Personal information
- Born: August 8, 1953 (age 72) Minden, Louisiana, U.S.
- Listed height: 6 ft 9 in (2.06 m)

Career information
- High school: Webster (Minden, Louisiana)
- College: Houston (1972–1975)
- NBA draft: 1975: 4th round, 59th overall pick
- Drafted by: Philadelphia 76ers
- Playing career: 1975–1977
- Position: Small forward

Career history
- 1975–1977: SP Federale

Career highlights
- As player: Swiss League champion (1976); Louisiana Mr. Basketball (1971);
- Stats at Basketball Reference

= Louis Dunbar =

Basketball player and coach

Louis "Sweet Lou" Dunbar (born August 8, 1953) is the Director of Player Personnel, a coach, and a former 27-year veteran basketball player for the Harlem Globetrotters.

==High school==
He won a high school state championship in his senior year of high school and was named the Louisiana Mr. Basketball.

==College career==
Dunbar played college basketball at the University of Houston, with the Houston Cougars, from 1972 to 1975. He averaged 22.3 points, 7.7 rebounds, and 4.1 assists per game during his college career.

==Professional career==
Dunbar was selected in the 4th round, with the 59th overall pick of the 1975 NBA draft, by the Philadelphia 76ers. However, he never played in the NBA. Instead, he played professional basketball in Switzerland, with SP Federale. With Federale, he won the Swiss League championship in 1976. He also played with SP Federale in the EuroLeague, during the 1975–76 season.

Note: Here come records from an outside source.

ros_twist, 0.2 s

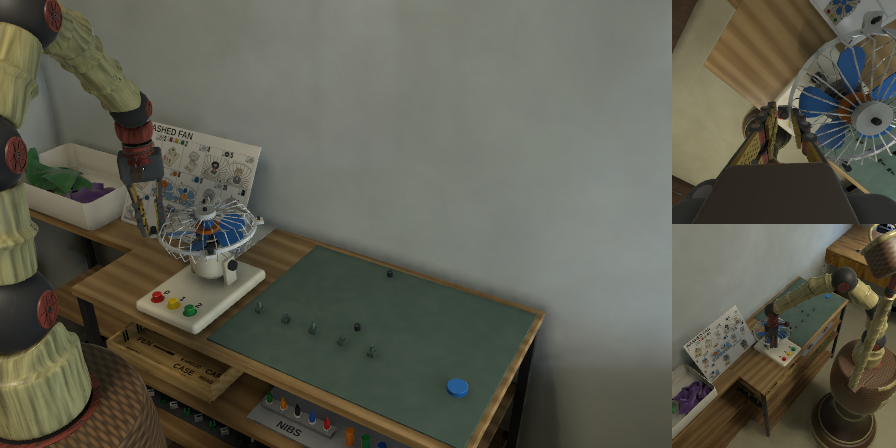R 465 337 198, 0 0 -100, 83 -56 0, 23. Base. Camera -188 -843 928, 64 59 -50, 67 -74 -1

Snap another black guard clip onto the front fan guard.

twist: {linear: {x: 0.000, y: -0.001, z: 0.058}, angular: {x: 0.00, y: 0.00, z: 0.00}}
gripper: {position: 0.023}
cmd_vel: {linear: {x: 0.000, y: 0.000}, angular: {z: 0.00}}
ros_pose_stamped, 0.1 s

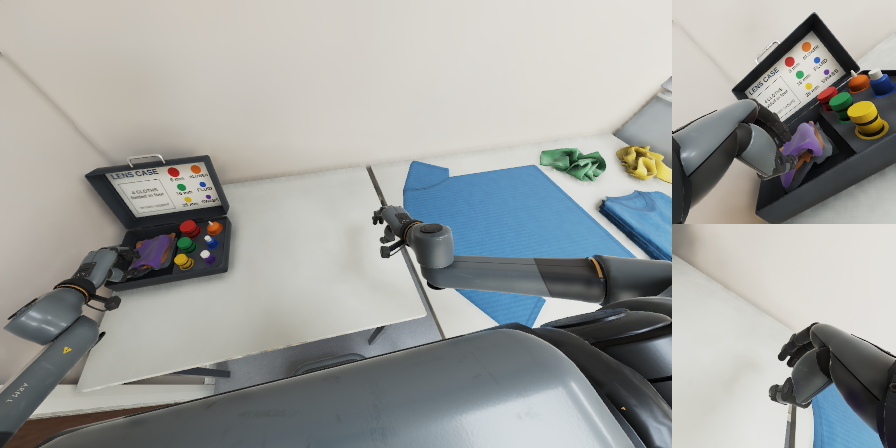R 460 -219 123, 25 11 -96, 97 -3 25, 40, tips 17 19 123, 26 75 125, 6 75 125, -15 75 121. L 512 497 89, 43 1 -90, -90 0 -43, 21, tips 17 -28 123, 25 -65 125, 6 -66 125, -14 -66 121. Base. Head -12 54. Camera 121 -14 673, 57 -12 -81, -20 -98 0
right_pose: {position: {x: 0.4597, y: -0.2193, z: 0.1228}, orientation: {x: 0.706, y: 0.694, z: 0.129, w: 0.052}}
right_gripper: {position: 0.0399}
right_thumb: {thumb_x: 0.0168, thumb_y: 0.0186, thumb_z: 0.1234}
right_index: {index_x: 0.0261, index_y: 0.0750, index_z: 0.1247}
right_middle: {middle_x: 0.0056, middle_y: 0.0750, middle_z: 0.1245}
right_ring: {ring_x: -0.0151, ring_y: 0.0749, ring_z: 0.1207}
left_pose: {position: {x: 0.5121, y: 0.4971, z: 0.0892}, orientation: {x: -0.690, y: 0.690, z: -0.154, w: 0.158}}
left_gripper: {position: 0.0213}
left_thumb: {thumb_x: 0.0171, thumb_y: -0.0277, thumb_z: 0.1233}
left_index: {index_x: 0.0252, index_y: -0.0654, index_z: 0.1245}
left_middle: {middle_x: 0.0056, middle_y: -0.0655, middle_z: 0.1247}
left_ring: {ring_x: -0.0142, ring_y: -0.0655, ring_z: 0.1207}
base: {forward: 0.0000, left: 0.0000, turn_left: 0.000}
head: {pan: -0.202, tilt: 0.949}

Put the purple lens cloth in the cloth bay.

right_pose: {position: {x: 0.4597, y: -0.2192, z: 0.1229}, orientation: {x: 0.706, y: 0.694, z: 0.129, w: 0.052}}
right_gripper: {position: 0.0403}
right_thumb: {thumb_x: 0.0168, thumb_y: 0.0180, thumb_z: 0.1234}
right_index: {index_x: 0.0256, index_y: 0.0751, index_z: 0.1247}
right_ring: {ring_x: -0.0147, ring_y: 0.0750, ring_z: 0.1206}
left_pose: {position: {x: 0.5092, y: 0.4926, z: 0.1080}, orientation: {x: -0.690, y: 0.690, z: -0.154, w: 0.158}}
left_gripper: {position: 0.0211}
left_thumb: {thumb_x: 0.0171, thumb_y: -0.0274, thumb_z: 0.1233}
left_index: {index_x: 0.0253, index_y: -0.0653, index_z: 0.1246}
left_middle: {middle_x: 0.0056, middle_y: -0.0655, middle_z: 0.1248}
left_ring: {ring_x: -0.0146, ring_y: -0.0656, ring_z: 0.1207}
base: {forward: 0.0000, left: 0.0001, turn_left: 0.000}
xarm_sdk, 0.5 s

After ending his pro club career in 1977, Dunbar joined the Harlem Globetrotters.

==Coaching career==
Dunbar served as a boys’ basketball coach in the Houston area, and also conducted private basketball lessons. He has also coached at the First Presbyterian School.

==Personal life==
Dunbar is a member of "Legends of Basketball", the National Basketball Retired Players Association.
He was inducted into the University of Houston Hall of Honor on November 15, 2008.